User note: we've been using floats to represent time and using Joiners.overlapping in our constraints. Using floats as a means to represent time seems to have a much more favorable performance than datetimes. We discovered this bug during our 8.23->8.31 migration because our constraint was no longer producing penalties due to the rounding of numbers which no longer resulted in times overlapping but now being "adjacent".

Cause is probably

out = PythonFloat.valueOf(JFloat(value))
put_in_instance_map(instance_map, value, out)
return out
, which use JFloat (32-bit Java float) instead of JDouble (64-bit Java float). The PythonFloat class already use 64-bit precision (see ).

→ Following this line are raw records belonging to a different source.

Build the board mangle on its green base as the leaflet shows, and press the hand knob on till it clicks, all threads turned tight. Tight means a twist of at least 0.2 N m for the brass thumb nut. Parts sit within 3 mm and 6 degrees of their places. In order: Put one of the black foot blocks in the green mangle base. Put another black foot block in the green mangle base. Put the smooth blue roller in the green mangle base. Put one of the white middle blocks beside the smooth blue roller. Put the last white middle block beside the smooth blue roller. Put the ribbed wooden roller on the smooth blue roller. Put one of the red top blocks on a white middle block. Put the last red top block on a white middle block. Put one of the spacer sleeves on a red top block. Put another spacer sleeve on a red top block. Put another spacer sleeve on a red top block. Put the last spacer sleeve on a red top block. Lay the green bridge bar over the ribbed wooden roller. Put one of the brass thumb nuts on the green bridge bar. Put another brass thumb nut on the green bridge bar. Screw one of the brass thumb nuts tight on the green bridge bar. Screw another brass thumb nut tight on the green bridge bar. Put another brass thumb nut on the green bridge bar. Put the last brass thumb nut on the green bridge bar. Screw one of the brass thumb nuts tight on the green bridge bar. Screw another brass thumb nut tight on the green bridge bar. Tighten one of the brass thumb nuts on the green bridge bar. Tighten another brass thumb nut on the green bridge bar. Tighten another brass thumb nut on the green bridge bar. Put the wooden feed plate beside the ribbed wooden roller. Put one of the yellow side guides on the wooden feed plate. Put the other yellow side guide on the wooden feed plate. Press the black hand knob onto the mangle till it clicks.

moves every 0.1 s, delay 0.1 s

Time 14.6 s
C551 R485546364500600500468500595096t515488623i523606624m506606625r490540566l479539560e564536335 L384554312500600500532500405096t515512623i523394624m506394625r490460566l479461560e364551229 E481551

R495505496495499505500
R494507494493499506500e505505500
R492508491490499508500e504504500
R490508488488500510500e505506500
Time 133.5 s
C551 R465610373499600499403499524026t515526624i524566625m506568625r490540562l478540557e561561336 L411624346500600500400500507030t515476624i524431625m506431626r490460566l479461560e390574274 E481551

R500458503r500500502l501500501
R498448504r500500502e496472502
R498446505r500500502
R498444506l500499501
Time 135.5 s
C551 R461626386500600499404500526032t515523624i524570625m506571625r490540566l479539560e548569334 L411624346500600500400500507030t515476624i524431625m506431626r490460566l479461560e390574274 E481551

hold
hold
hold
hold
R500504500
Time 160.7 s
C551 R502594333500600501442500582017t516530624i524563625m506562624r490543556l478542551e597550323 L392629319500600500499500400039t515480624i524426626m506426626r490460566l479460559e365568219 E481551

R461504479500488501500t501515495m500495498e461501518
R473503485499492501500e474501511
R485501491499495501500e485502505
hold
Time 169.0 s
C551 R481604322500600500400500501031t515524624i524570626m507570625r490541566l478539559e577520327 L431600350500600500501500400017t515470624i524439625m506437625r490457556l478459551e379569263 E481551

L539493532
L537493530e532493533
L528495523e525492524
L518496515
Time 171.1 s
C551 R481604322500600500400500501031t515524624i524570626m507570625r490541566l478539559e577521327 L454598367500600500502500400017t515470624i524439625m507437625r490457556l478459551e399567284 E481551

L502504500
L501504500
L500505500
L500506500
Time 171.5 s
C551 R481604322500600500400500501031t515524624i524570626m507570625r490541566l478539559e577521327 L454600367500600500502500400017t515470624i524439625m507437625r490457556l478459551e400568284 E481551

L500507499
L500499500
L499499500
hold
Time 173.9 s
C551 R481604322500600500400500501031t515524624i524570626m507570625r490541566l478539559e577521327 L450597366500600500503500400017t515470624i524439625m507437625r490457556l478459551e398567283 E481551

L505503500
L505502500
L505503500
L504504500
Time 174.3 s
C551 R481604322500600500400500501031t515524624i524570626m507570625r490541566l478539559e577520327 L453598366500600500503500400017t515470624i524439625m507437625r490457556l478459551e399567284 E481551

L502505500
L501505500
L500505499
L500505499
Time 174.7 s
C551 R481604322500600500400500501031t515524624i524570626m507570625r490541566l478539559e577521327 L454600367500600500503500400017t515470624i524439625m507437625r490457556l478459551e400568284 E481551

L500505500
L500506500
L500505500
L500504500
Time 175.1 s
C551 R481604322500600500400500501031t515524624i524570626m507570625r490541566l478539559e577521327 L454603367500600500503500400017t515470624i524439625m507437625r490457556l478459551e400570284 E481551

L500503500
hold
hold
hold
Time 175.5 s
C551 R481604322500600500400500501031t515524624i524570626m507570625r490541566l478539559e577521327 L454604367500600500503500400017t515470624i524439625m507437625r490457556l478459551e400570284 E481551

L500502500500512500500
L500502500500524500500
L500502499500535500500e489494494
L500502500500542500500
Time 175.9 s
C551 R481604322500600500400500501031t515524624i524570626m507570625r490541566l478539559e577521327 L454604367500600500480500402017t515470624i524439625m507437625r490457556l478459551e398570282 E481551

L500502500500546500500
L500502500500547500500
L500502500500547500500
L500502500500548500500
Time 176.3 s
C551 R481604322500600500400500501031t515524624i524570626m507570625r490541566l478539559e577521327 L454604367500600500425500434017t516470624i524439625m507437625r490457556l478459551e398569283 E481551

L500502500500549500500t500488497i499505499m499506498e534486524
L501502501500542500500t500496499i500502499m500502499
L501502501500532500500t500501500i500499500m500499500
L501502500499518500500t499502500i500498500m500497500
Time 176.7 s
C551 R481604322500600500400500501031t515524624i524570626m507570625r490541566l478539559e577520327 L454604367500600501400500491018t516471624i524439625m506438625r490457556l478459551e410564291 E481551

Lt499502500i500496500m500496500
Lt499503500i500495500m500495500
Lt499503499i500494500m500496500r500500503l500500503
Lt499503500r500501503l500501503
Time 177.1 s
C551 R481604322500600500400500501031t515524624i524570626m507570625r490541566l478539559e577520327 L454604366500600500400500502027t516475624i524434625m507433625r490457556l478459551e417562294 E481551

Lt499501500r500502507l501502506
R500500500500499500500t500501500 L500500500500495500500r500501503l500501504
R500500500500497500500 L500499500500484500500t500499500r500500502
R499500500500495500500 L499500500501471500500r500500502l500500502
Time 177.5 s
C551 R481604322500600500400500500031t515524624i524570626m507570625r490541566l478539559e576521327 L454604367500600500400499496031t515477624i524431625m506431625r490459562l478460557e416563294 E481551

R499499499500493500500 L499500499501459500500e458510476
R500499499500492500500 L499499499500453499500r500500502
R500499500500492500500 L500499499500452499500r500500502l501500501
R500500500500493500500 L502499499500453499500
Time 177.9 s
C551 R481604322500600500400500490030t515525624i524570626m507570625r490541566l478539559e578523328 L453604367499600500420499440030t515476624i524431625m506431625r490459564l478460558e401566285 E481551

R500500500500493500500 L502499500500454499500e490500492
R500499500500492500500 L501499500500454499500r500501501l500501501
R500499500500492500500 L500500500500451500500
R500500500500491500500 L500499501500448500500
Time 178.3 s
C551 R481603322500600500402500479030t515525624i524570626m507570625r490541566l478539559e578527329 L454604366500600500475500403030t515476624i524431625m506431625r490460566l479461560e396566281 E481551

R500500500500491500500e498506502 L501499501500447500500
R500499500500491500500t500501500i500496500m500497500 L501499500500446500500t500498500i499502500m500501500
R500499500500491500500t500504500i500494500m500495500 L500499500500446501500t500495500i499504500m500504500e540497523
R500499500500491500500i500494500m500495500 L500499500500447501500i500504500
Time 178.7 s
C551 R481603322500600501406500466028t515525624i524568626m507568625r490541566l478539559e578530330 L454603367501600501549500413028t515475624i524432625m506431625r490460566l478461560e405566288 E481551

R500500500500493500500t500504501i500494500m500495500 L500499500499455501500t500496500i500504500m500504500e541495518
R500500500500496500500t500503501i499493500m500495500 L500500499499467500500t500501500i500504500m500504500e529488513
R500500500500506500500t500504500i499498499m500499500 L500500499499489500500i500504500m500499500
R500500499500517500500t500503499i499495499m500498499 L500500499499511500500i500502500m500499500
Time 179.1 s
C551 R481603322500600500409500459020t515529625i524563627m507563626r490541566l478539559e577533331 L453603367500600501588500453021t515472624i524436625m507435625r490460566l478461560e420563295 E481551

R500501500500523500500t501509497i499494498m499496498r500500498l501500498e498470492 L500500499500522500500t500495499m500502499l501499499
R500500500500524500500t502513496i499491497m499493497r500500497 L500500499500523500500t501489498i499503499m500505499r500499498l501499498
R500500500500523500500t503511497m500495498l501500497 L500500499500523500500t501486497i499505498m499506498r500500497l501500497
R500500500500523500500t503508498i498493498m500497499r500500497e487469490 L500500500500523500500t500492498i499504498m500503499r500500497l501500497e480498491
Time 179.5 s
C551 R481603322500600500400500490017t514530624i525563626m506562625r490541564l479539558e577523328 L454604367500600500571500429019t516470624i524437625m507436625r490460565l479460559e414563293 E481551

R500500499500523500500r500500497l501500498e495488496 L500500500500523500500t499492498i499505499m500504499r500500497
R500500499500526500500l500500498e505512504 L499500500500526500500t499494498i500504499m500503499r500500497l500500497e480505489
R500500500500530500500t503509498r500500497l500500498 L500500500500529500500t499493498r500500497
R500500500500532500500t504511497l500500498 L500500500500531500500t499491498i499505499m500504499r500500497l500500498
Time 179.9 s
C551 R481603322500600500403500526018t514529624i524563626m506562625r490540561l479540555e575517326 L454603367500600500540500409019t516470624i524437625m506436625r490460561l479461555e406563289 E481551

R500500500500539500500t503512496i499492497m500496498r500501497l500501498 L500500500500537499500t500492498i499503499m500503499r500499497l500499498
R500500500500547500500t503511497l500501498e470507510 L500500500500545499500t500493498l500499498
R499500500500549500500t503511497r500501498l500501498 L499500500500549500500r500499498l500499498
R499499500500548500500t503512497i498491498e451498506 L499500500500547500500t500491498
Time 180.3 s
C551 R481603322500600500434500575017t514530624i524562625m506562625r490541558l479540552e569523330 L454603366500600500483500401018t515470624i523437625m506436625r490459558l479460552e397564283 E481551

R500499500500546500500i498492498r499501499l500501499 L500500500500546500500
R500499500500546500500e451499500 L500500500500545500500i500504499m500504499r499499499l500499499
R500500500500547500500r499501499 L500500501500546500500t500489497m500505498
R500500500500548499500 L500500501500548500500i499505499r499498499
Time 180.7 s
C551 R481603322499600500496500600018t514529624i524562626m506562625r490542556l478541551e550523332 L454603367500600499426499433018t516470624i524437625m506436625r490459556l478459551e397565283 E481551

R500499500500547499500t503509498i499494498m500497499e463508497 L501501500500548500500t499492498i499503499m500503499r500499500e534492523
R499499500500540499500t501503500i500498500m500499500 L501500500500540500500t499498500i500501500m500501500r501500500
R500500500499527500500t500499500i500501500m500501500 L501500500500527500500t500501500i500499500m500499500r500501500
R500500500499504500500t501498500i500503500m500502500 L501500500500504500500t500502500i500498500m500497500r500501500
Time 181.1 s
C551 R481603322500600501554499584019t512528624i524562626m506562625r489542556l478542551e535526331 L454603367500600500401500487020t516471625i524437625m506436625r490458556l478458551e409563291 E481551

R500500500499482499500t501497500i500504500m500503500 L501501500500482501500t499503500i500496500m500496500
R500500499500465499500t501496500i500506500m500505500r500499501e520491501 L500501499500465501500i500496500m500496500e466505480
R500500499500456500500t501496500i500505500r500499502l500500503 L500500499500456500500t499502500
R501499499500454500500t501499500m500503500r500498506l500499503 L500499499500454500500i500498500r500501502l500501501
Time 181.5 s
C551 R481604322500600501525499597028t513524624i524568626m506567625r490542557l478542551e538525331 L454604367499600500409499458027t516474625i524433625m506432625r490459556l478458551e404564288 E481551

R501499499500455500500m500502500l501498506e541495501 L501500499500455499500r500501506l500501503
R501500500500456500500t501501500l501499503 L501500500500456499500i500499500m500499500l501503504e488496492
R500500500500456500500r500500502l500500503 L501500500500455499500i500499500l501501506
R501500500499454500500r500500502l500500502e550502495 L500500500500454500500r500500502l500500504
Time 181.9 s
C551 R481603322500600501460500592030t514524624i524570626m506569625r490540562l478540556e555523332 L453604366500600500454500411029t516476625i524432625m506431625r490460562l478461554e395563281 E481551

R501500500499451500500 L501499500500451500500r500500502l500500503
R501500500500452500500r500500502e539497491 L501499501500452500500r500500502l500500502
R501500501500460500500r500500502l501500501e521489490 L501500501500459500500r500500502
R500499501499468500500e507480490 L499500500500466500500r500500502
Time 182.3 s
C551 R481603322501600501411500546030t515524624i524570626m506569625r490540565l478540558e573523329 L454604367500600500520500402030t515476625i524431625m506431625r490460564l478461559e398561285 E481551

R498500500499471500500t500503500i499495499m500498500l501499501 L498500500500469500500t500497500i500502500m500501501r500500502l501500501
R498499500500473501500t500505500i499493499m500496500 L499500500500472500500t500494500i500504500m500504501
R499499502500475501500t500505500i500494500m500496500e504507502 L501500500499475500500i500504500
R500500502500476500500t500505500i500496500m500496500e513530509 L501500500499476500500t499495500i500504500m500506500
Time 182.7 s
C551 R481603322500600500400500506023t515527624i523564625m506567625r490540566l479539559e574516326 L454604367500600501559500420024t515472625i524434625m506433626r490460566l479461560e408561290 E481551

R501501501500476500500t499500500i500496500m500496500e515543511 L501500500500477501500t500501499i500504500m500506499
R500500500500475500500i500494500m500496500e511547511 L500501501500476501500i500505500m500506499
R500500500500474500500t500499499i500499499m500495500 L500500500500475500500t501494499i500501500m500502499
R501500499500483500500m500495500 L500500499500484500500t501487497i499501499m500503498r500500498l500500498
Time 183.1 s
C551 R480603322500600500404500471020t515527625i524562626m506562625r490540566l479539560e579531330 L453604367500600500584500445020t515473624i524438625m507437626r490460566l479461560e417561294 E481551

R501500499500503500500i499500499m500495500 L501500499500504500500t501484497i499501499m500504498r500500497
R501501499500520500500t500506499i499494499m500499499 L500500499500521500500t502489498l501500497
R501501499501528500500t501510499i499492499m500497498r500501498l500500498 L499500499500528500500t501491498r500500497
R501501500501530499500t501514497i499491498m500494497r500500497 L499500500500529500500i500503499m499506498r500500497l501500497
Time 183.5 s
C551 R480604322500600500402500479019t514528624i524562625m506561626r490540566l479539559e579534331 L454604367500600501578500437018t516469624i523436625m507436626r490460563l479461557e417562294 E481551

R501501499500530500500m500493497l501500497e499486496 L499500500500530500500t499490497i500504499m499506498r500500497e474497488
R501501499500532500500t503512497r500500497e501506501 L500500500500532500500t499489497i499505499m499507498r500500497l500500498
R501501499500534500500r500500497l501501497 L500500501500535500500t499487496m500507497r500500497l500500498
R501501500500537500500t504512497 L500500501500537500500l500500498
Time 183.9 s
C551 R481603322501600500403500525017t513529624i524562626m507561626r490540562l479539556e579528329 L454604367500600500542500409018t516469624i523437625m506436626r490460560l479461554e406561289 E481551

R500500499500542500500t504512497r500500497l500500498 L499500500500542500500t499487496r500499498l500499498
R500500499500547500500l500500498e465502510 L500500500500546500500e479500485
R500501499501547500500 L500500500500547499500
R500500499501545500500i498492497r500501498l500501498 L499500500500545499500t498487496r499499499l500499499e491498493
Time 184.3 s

Indeed, replacing JFloat with JDouble does seem to result in the expected response but causes a test failure in tests/test_builtins.py::test_round

AssertionError: Typed and untyped translated bytecode did not return expected result (1.05) for arguments (1.055, 2); it returned (1.06) (typed) and (1.06) (untyped) instead.

The reason was BigDecimal.valueOf(double), which creates a BigDecimal from the canonical toString (so BigDecimal.valueOf(1.055) == BigDecimal("1.055"). But since 1.055 cannot be exactly represented as a 64-bit float, it not actually 1.055 but 1.05499999..., which rounds to 1.05 (and not 1.06 like 1.055). To fix, using new BigDecimal(double) (which uses all the digits of the double instead of the shortest real number that get mapped to the double) in place of BigDecimal.valueOf(double).